秦常念突然就想沖動一把,她将手掌上移,握住了隗絮溫暖的手。
隗絮愣了一下,沒有掙脫,反而用力地回握住秦常念的手。
場子聊着八卦,很是熱鬧,沒有人會注意到這一對逃走的、故事裡的癡情男女。
除了在二樓的托着下巴看的李權執。
“有意思,看來無風不起浪啊,英雄還是難過美人關。”李權執輕蔑一笑,抿了口茶。
“四皇子,秦小姐将那茶盞摔了,不知是不是發現杯子有問題。”一個侍從彙報道。
“不可能,以她的能力,絕對看不出來。”李權執有十足的把握,在他看來,秦常念不過是個被寵壞的大小姐,“再說,若是看出來了,她從一開始便不會喝。”
“可隻喝了一口,服下的劑量和接觸毒的時間怕是達不到毒發。需不需要再……”
“不必。本王有的是時間,陪他們慢慢玩。”李權執陰險地笑了一下,将手裡的杯子放在桌面上轉了一圈,“再把流言傳得猛烈些。”
“是,屬下這就去辦。”侍從躬身抱拳道。
李權執揮揮手,讓他趕緊下去。摸了摸自己手上的繃帶,是上次被花瓶碎片劃傷後包紮留下的痕迹,慢慢地說道:“戀人離心、互相猜忌,是世間最陰毒的報複。都用不着我動手,秦常念,我相信你很快就會把他乖乖地交出來的。”

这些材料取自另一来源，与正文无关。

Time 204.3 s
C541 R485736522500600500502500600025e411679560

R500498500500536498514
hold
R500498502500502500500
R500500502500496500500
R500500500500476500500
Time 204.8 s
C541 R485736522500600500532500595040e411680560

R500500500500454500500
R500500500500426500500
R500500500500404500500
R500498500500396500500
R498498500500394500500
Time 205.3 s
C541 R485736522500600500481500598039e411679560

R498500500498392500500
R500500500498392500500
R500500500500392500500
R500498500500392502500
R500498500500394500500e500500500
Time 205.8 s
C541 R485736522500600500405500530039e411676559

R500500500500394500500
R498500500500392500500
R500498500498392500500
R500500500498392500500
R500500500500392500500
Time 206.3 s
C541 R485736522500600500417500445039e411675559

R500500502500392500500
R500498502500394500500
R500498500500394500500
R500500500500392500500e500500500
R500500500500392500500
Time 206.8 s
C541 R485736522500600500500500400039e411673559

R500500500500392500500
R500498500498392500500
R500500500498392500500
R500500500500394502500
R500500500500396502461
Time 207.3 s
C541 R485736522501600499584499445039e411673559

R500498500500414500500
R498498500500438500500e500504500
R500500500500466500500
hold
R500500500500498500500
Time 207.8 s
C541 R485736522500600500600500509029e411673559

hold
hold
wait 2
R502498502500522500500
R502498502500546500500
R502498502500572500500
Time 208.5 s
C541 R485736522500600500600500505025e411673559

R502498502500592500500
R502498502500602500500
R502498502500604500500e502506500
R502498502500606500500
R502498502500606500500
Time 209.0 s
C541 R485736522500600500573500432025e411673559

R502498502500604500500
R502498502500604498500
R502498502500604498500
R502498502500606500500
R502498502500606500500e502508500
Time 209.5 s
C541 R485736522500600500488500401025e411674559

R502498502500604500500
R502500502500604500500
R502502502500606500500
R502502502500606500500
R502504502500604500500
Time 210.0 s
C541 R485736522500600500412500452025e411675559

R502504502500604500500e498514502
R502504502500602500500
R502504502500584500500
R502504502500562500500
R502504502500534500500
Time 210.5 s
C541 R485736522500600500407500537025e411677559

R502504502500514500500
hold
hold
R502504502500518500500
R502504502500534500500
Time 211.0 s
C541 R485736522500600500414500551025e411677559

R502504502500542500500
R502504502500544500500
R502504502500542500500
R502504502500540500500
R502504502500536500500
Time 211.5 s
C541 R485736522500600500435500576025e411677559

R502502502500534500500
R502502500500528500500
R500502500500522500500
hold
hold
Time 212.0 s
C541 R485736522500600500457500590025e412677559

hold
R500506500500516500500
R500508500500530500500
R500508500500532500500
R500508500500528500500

自這出戲之後,關于漠北大小姐和敵國質子的愛情故事愈演愈烈,鬧得滿城風雨的,人們茶餘飯後時常都會談起。
出了這事以後,秦常念更加不知道怎麼對面隗絮了,躲他躲得更厲害了些。将軍府裡低落的低落、逃避的逃避、憂愁的憂愁,氣氛一下子降到低谷。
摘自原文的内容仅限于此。